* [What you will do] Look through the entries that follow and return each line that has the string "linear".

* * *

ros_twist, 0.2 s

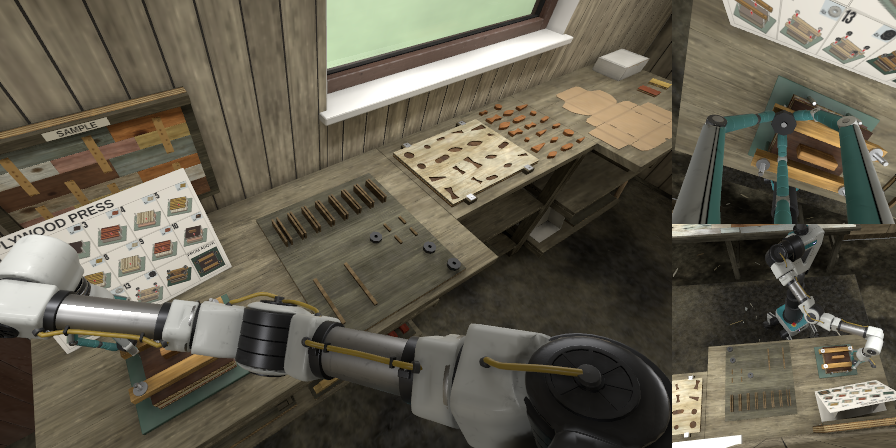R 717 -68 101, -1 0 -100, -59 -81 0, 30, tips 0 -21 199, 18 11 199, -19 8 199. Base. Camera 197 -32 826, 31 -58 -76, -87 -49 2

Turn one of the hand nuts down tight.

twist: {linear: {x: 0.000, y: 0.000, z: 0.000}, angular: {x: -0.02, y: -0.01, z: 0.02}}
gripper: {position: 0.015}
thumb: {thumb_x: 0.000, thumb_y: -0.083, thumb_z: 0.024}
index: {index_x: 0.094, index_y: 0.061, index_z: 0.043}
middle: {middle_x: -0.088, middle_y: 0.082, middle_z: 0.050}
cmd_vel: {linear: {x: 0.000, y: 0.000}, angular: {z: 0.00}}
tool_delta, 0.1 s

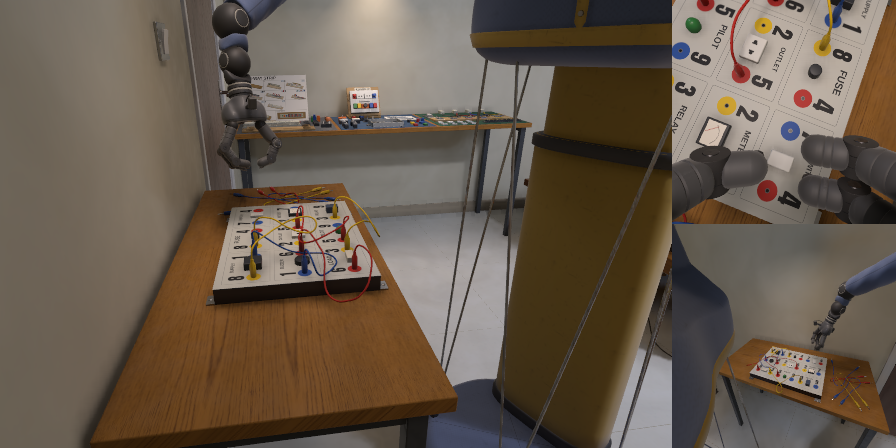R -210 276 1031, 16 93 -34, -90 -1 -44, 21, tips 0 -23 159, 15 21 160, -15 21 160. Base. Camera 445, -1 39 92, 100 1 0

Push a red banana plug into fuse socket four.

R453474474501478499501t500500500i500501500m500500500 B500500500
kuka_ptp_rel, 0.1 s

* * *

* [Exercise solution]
twist: {linear: {x: 0.000, y: 0.000, z: 0.000}, angular: {x: -0.02, y: -0.01, z: 0.02}}
cmd_vel: {linear: {x: 0.000, y: 0.000}, angular: {z: 0.00}}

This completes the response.